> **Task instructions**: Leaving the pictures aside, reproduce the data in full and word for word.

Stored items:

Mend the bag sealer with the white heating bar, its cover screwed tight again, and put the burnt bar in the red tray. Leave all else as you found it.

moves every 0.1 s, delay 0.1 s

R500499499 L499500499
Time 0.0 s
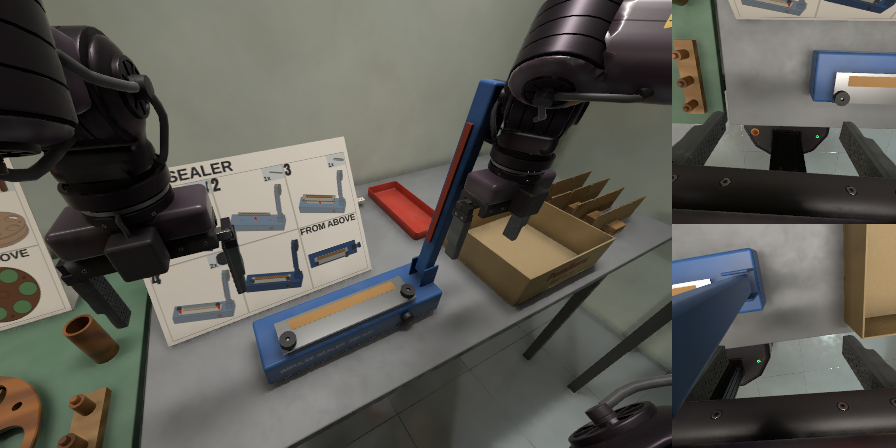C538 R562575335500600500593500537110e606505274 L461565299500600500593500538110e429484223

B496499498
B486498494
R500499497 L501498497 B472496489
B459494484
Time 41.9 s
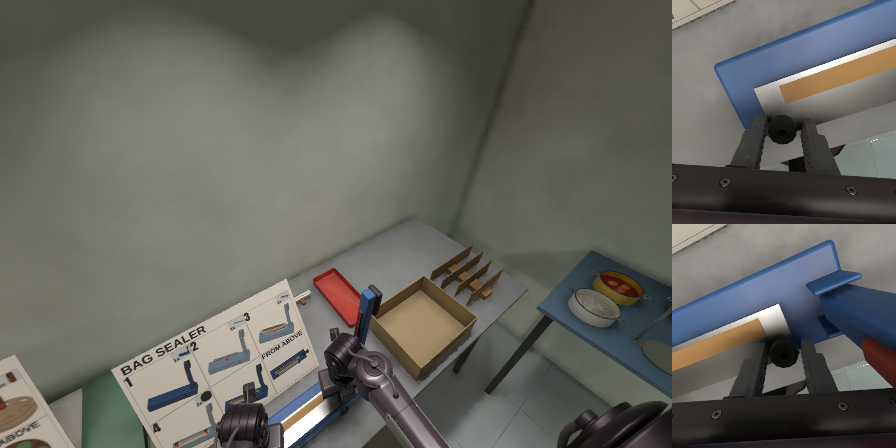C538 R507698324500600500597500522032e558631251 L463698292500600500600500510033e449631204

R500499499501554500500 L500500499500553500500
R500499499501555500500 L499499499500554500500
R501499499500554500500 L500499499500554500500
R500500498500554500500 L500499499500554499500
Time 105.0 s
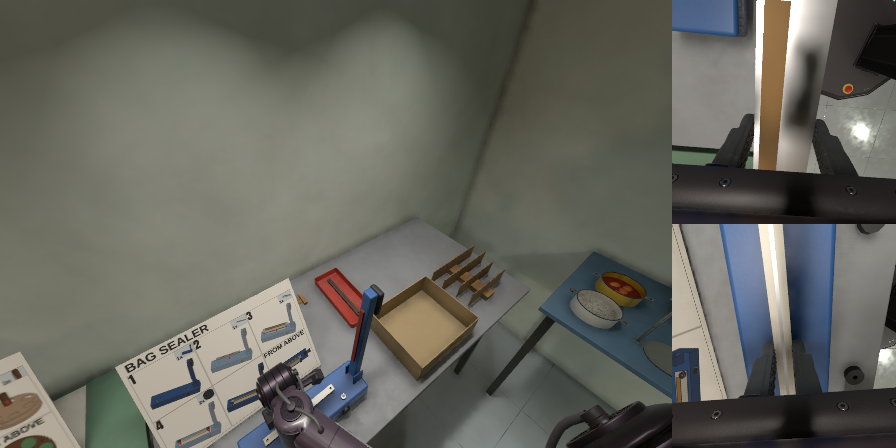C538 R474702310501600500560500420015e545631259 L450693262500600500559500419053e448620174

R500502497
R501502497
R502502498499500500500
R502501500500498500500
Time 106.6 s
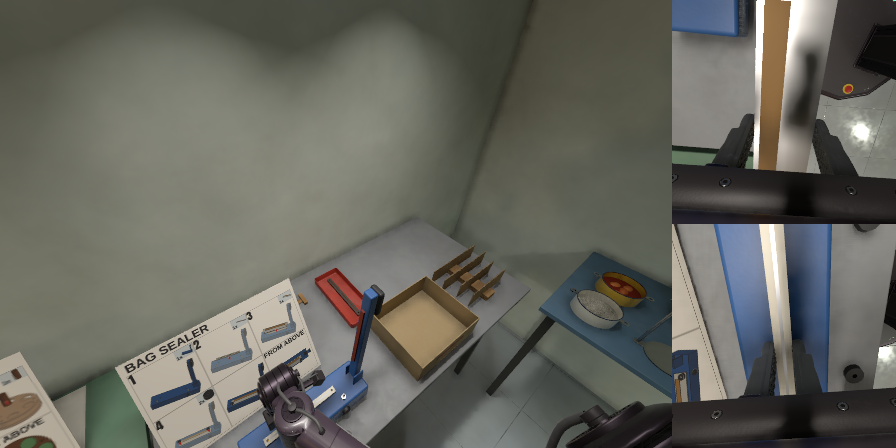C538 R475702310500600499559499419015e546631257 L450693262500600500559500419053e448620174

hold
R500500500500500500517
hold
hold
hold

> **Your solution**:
Mend the bag sealer with the white heating bar, its cover screwed tight again, and put the burnt bar in the red tray. Leave all else as you found it.

moves every 0.1 s, delay 0.1 s

R500499499 L499500499
Time 0.0 s
C538 R562575335500600500593500537110e606505274 L461565299500600500593500538110e429484223

B496499498
B486498494
R500499497 L501498497 B472496489
B459494484
Time 41.9 s
C538 R507698324500600500597500522032e558631251 L463698292500600500600500510033e449631204

R500499499501554500500 L500500499500553500500
R500499499501555500500 L499499499500554500500
R501499499500554500500 L500499499500554500500
R500500498500554500500 L500499499500554499500
Time 105.0 s
C538 R474702310501600500560500420015e545631259 L450693262500600500559500419053e448620174

R500502497
R501502497
R502502498499500500500
R502501500500498500500
Time 106.6 s
C538 R475702310500600499559499419015e546631257 L450693262500600500559500419053e448620174

hold
R500500500500500500517
hold
hold
hold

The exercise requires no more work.